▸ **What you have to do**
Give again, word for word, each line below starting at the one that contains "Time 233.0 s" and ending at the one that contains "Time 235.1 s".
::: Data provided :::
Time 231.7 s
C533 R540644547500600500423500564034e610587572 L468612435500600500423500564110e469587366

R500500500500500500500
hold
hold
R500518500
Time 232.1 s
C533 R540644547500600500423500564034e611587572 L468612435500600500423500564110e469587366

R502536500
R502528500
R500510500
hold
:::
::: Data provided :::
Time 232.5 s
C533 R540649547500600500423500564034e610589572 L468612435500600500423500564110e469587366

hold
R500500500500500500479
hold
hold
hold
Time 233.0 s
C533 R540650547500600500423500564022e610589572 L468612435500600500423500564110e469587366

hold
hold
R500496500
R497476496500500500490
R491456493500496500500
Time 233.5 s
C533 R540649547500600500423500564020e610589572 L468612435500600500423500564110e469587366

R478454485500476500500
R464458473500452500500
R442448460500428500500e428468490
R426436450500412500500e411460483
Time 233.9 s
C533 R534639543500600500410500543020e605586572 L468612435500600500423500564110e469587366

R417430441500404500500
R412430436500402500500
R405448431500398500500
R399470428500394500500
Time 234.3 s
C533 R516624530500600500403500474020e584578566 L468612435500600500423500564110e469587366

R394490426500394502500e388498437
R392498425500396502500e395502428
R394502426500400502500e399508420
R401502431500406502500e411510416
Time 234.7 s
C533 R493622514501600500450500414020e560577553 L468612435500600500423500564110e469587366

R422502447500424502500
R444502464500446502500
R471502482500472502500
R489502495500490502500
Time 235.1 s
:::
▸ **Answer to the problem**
Time 233.0 s
C533 R540650547500600500423500564022e610589572 L468612435500600500423500564110e469587366

hold
hold
R500496500
R497476496500500500490
R491456493500496500500
Time 233.5 s
C533 R540649547500600500423500564020e610589572 L468612435500600500423500564110e469587366

R478454485500476500500
R464458473500452500500
R442448460500428500500e428468490
R426436450500412500500e411460483
Time 233.9 s
C533 R534639543500600500410500543020e605586572 L468612435500600500423500564110e469587366

R417430441500404500500
R412430436500402500500
R405448431500398500500
R399470428500394500500
Time 234.3 s
C533 R516624530500600500403500474020e584578566 L468612435500600500423500564110e469587366

R394490426500394502500e388498437
R392498425500396502500e395502428
R394502426500400502500e399508420
R401502431500406502500e411510416
Time 234.7 s
C533 R493622514501600500450500414020e560577553 L468612435500600500423500564110e469587366

R422502447500424502500
R444502464500446502500
R471502482500472502500
R489502495500490502500
Time 235.1 s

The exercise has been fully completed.